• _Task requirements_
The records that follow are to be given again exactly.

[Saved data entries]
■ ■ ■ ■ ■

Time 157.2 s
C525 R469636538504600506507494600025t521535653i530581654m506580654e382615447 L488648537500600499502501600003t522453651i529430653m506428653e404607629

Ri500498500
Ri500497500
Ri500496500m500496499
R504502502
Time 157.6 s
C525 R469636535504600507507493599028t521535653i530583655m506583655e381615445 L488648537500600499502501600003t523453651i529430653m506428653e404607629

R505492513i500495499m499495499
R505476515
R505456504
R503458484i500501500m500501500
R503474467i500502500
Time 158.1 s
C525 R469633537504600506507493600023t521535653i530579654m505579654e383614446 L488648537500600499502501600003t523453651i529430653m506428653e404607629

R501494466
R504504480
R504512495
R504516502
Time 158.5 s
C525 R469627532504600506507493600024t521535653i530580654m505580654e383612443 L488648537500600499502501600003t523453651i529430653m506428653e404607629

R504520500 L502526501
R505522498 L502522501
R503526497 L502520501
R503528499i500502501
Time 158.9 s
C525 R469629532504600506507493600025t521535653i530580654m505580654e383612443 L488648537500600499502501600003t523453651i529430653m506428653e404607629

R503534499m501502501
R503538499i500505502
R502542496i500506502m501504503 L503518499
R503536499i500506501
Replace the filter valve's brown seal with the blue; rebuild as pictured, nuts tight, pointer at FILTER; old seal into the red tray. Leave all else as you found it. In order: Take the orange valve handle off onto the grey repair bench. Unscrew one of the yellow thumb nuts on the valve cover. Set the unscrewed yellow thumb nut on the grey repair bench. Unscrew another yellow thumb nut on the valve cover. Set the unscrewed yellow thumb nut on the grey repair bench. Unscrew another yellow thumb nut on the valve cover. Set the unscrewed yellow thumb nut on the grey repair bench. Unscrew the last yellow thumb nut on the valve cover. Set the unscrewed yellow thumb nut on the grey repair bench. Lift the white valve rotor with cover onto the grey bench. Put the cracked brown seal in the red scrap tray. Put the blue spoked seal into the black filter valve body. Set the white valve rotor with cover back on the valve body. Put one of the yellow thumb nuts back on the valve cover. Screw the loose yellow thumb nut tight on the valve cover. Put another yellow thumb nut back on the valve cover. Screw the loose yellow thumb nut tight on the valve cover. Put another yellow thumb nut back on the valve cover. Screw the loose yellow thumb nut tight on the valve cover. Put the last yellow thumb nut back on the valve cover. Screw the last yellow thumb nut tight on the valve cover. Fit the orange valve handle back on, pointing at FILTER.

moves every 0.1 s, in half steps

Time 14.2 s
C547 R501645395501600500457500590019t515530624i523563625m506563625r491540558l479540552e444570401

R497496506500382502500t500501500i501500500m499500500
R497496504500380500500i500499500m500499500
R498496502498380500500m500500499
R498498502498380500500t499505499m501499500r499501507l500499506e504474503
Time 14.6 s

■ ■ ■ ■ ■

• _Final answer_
Time 157.2 s
C525 R469636538504600506507494600025t521535653i530581654m506580654e382615447 L488648537500600499502501600003t522453651i529430653m506428653e404607629

Ri500498500
Ri500497500
Ri500496500m500496499
R504502502
Time 157.6 s
C525 R469636535504600507507493599028t521535653i530583655m506583655e381615445 L488648537500600499502501600003t523453651i529430653m506428653e404607629

R505492513i500495499m499495499
R505476515
R505456504
R503458484i500501500m500501500
R503474467i500502500
Time 158.1 s
C525 R469633537504600506507493600023t521535653i530579654m505579654e383614446 L488648537500600499502501600003t523453651i529430653m506428653e404607629

R501494466
R504504480
R504512495
R504516502
Time 158.5 s
C525 R469627532504600506507493600024t521535653i530580654m505580654e383612443 L488648537500600499502501600003t523453651i529430653m506428653e404607629

R504520500 L502526501
R505522498 L502522501
R503526497 L502520501
R503528499i500502501
Time 158.9 s
C525 R469629532504600506507493600025t521535653i530580654m505580654e383612443 L488648537500600499502501600003t523453651i529430653m506428653e404607629

R503534499m501502501
R503538499i500505502
R502542496i500506502m501504503 L503518499
R503536499i500506501
Replace the filter valve's brown seal with the blue; rebuild as pictured, nuts tight, pointer at FILTER; old seal into the red tray. Leave all else as you found it. In order: Take the orange valve handle off onto the grey repair bench. Unscrew one of the yellow thumb nuts on the valve cover. Set the unscrewed yellow thumb nut on the grey repair bench. Unscrew another yellow thumb nut on the valve cover. Set the unscrewed yellow thumb nut on the grey repair bench. Unscrew another yellow thumb nut on the valve cover. Set the unscrewed yellow thumb nut on the grey repair bench. Unscrew the last yellow thumb nut on the valve cover. Set the unscrewed yellow thumb nut on the grey repair bench. Lift the white valve rotor with cover onto the grey bench. Put the cracked brown seal in the red scrap tray. Put the blue spoked seal into the black filter valve body. Set the white valve rotor with cover back on the valve body. Put one of the yellow thumb nuts back on the valve cover. Screw the loose yellow thumb nut tight on the valve cover. Put another yellow thumb nut back on the valve cover. Screw the loose yellow thumb nut tight on the valve cover. Put another yellow thumb nut back on the valve cover. Screw the loose yellow thumb nut tight on the valve cover. Put the last yellow thumb nut back on the valve cover. Screw the last yellow thumb nut tight on the valve cover. Fit the orange valve handle back on, pointing at FILTER.

moves every 0.1 s, in half steps

Time 14.2 s
C547 R501645395501600500457500590019t515530624i523563625m506563625r491540558l479540552e444570401

R497496506500382502500t500501500i501500500m499500500
R497496504500380500500i500499500m500499500
R498496502498380500500m500500499
R498498502498380500500t499505499m501499500r499501507l500499506e504474503
Time 14.6 s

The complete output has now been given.